Note

This technote is not yet published.

In this document we explore the options for allowing annotations of datasets and dimension records within butler registry. These may be associating standard flags with a dataset or a textual annotation. This document does not discuss user interfaces to the annotation system.

1 Requirements¶

As data are taken at the telescope and as those data are processed multiple times in many different ways by pipelines, it is inevitable that people and bots will want to annotate the data to comment on the data quality or any artifacts that are seen that need further analysis.

In the Butler multiple datasets can be associated with a single exposure (also known as an “observation”) and the definition of an exposure is decoupled from the datasets that are part of that exposure. It is therefore also useful to be able to comment on the exposure record as a whole (for example the weather could have turned bad and affected all datasets together) independently.

For the summit systems these requirements are discussed in [5], [1] and [2].

The core requirements for dataset annotations are:

It shall be possible to attach textual comments (annotations) to any Butler dataset.
It shall be possible to attach annotations to exposure records.
It shall be possible to attach a quality flag to an exposure record or dataset to indicate whether the data are thought to be usable.
When looking at a derived dataset, it shall be possible to examine provenance records to obtain any annotation associated with an input dataset or dimension record.
Annotations of a collections of records or datasets shall be supported.
Multiple annotations shall be allowed per dataset or record, and at least a timestamp and user information has to be recorded.

Quality flags do not need to take the place of dynamically calculated metrics (especially since metrics with numeric values are planned to be usable to constrain graph building, [4]).

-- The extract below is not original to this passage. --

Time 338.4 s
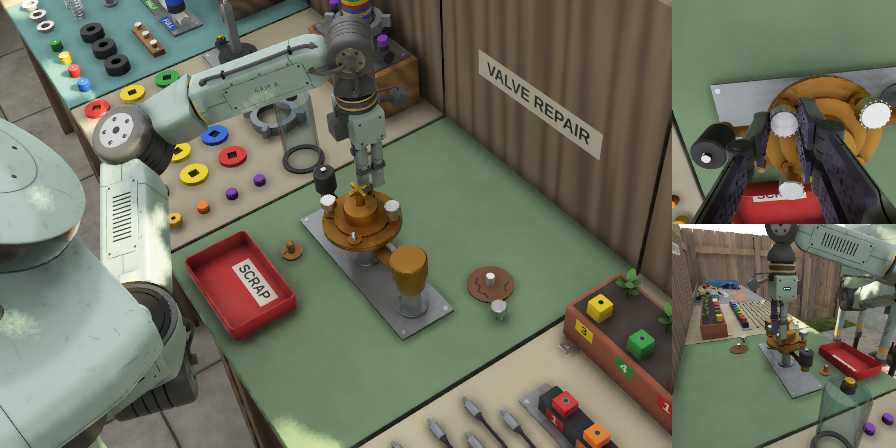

They can though be used to indicate if the data are so bad as to never be usable and so should never be included in a default collection, or to indicate that some follow up investigation is required. It could be that the quality flag concept could be replaced by a system allowing arbitrary textual “tags” to be used instead.

The provenance requirement is important in that it might help to identify the problem in a dataset if it is known that an annotation or flag has already appeared on an input. This might require that actual provenance be tracked rather than quantum graph provenance, since some tasks will filter out bad datasets before using them.

It will be common for multiple datasets or records to be annotated with the same comment or tag/quality flag. This must be supported although from an implementation perspective, it is not clear whether this is required to be kept as a single annotation or could be represented as multiple entries internally.

1.1 Summit vs Data Facility¶

The summit is a different environment to a data facility and this can lead to some differing motivations in how annotations are handled.

At the summit the observing specialist may wish to make a comment on an observation that is actively in progress – for example if some event happens during the integration and they want to be able to comment immediately. The camera will publish the observation ID as soon as the observation starts but any implementation involving a Butler would not be able to work unless an additional system was monitoring the observation ID from the camera and created a stub exposure record that would be fully populated later on.

During observing there can be time gaps between exposures for various reasons. It could be helpful for those time gaps to be displayed as part of the exposure log user interface. Rather than storing annotations for time gaps (was it weather? was it a fault and a link to the Jira ticket?) in a completely distinct system, there are advantages to be able to store them along with exposure comments. Such gaps could coexist with real exposure records as virtual exposures (possible tagged with an ID related to the exposure that closed the gap) but the Butler dimension record system would likely not be amenable to such a concept.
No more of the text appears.